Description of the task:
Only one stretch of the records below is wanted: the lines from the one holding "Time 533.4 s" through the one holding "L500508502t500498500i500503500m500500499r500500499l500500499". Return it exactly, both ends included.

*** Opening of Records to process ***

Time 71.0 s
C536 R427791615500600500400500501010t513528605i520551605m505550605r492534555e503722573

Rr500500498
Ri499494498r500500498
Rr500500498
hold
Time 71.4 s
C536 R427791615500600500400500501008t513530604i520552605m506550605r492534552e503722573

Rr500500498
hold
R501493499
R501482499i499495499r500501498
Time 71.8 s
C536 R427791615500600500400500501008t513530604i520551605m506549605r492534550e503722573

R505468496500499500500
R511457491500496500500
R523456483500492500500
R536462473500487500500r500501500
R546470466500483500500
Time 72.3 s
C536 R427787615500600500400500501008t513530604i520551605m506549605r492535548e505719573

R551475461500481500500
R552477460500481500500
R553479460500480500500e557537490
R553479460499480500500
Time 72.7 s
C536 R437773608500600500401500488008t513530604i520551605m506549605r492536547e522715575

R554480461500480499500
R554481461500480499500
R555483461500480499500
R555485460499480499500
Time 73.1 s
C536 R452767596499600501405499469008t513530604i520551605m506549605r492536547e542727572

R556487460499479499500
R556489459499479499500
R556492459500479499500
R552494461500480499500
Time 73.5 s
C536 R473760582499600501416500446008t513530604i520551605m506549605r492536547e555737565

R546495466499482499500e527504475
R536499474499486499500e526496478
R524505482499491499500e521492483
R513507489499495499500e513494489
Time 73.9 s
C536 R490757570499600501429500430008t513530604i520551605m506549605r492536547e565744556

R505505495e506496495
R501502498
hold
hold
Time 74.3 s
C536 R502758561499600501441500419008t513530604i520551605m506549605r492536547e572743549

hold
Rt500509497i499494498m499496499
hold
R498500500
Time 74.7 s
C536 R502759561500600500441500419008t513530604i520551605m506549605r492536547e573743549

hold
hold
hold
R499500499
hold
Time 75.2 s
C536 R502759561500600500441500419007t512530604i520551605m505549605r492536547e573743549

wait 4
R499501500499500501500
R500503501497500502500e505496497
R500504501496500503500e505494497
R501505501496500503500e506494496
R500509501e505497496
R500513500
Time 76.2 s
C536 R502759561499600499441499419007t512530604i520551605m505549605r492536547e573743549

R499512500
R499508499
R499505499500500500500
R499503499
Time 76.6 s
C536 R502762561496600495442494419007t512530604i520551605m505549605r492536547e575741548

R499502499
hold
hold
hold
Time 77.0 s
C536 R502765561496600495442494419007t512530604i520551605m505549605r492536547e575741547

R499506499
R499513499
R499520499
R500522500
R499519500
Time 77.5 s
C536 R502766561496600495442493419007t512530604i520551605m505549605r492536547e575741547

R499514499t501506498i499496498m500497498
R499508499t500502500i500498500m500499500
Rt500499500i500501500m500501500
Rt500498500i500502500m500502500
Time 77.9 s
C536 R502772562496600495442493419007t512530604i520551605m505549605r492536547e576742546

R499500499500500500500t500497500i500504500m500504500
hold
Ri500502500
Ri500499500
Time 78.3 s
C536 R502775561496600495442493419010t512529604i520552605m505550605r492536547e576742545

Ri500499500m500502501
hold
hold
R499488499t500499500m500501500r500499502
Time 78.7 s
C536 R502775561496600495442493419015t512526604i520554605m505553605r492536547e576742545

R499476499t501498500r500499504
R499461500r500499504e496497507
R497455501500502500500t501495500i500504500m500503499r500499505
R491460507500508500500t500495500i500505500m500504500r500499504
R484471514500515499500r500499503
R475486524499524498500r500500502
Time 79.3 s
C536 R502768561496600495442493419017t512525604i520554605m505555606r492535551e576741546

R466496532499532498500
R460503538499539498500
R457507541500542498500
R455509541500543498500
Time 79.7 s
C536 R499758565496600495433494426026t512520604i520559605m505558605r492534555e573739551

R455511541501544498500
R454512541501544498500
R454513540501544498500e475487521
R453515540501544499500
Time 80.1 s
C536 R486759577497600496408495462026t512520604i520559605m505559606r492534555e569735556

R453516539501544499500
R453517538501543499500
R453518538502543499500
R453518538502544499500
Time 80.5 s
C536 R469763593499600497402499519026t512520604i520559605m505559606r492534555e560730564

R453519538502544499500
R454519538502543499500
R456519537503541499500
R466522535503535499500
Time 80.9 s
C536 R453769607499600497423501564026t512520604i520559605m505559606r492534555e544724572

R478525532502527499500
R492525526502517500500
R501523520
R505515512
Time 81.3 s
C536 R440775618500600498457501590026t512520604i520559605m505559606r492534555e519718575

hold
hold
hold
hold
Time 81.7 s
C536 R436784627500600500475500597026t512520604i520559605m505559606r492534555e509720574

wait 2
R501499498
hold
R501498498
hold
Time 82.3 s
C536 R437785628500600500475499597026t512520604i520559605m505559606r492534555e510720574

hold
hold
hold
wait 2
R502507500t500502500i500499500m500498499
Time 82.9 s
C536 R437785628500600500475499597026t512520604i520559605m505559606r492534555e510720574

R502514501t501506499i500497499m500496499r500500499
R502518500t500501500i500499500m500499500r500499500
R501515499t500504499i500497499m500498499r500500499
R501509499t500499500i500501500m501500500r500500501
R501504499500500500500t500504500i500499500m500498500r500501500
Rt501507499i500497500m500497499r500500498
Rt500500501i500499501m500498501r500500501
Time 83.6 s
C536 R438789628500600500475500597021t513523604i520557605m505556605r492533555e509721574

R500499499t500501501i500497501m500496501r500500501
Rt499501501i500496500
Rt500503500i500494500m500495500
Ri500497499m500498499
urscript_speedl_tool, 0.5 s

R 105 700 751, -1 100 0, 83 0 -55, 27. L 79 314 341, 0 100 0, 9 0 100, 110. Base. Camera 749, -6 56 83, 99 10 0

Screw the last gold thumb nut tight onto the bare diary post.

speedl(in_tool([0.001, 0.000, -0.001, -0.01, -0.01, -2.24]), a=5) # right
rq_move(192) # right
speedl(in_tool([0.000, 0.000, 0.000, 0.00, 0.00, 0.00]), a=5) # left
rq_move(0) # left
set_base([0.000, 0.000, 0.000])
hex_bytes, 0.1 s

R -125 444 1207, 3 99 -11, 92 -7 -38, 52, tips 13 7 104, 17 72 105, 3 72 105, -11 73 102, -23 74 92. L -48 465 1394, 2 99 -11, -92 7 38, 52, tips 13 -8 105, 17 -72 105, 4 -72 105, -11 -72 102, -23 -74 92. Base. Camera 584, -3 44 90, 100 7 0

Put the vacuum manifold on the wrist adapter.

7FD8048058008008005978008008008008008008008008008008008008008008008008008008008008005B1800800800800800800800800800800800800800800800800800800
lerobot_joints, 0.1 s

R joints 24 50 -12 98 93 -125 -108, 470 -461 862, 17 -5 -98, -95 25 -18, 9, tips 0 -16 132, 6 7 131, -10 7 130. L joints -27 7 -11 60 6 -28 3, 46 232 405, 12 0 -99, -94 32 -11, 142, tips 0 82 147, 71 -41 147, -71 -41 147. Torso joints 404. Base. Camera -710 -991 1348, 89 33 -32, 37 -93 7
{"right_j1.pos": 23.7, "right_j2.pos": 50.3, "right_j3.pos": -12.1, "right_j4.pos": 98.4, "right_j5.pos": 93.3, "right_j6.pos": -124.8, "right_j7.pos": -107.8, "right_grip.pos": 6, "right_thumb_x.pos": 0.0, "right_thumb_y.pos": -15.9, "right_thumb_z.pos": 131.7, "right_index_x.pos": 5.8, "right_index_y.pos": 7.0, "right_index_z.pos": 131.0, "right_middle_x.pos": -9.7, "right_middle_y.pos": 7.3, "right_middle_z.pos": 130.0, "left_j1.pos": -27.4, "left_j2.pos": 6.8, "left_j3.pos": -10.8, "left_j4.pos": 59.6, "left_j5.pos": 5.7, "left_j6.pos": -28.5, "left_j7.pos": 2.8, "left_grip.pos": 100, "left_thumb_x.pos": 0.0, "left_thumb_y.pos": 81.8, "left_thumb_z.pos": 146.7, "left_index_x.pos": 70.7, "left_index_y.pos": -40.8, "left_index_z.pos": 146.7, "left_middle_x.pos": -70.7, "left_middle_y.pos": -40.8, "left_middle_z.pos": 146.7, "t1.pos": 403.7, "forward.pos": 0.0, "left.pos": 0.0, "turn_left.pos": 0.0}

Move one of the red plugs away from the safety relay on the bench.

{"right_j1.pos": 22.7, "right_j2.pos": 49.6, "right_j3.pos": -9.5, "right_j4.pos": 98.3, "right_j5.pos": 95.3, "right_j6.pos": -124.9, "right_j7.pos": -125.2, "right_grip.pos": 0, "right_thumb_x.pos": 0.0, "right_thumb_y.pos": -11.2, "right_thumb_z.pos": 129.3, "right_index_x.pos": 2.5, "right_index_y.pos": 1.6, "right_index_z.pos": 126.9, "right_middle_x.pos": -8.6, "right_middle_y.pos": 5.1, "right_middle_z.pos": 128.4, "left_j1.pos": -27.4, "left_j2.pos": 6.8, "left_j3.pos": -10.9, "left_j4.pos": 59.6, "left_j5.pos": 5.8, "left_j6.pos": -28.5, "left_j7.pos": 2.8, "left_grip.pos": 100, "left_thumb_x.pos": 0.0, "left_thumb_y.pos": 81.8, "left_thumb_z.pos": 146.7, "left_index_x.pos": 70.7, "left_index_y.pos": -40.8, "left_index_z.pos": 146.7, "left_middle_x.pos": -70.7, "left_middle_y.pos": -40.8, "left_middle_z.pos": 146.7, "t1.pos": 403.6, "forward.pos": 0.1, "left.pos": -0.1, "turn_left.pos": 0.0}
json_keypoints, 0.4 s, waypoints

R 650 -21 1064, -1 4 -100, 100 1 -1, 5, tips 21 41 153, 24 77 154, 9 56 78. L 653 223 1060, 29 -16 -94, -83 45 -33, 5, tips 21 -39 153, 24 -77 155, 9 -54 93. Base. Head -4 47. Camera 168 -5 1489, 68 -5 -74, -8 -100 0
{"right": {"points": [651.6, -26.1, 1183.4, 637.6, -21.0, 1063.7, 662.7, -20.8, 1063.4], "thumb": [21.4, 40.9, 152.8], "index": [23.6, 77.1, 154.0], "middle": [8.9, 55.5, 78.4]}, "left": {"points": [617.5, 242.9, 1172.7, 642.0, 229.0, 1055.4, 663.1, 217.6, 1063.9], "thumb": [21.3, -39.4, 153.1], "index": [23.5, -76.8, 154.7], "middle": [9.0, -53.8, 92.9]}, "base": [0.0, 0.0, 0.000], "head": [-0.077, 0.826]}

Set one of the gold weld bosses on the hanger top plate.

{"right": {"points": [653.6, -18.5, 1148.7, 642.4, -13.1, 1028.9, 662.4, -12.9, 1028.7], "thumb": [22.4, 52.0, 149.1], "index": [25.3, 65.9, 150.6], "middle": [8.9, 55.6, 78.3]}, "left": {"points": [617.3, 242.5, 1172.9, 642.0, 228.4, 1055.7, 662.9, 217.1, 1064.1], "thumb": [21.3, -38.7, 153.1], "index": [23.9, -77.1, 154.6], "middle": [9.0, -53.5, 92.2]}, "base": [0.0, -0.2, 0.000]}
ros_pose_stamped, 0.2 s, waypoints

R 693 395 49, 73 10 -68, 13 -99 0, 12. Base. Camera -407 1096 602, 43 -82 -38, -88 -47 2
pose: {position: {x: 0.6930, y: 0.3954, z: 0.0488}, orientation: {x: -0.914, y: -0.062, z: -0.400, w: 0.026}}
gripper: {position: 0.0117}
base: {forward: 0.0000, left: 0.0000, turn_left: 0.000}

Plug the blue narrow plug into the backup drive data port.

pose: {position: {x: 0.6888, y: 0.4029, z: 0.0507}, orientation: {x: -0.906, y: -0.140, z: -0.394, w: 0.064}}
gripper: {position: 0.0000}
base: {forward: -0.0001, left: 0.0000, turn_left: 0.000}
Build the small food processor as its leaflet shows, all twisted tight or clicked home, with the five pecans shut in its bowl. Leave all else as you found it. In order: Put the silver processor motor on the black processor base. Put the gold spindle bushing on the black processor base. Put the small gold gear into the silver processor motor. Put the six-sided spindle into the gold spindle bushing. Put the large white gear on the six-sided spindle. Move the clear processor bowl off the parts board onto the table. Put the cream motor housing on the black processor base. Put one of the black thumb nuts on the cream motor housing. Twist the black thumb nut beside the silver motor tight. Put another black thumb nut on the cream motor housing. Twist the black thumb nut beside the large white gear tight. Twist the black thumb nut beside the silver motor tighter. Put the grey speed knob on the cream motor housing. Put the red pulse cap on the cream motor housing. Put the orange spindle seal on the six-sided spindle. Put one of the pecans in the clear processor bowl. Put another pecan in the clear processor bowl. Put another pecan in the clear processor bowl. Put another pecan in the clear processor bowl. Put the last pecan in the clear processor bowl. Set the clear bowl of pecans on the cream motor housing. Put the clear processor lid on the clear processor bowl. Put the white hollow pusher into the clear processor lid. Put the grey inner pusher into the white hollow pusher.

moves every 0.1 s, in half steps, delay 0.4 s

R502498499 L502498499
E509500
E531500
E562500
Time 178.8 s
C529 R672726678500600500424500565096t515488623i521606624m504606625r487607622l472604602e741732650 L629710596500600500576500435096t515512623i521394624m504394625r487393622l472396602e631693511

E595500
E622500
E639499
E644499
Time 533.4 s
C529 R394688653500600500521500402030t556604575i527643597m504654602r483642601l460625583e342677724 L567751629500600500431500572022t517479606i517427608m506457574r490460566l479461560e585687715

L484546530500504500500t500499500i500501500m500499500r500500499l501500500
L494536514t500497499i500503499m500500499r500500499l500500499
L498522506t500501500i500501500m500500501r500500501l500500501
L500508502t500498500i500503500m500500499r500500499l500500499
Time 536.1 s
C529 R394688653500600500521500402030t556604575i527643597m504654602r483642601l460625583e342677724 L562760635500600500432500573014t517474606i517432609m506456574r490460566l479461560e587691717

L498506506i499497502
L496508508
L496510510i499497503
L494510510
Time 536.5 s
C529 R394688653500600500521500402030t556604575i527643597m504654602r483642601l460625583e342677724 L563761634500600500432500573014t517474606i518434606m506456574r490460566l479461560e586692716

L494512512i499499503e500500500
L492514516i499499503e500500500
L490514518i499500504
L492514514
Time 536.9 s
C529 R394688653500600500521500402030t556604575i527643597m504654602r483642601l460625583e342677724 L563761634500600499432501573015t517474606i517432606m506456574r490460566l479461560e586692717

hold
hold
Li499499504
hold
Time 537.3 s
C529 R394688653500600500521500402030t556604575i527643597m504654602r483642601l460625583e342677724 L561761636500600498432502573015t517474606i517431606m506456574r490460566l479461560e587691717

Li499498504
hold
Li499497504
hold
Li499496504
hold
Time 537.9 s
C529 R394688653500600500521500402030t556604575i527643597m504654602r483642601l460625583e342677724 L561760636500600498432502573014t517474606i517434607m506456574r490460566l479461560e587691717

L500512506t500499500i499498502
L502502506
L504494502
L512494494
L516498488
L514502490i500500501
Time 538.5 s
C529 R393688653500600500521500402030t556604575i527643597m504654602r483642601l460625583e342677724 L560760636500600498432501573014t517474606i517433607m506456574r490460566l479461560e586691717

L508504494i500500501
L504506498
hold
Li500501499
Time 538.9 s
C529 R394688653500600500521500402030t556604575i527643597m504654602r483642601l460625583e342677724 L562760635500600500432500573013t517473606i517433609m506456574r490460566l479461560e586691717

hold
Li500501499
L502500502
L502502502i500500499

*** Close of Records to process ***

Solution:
Time 533.4 s
C529 R394688653500600500521500402030t556604575i527643597m504654602r483642601l460625583e342677724 L567751629500600500431500572022t517479606i517427608m506457574r490460566l479461560e585687715

L484546530500504500500t500499500i500501500m500499500r500500499l501500500
L494536514t500497499i500503499m500500499r500500499l500500499
L498522506t500501500i500501500m500500501r500500501l500500501
L500508502t500498500i500503500m500500499r500500499l500500499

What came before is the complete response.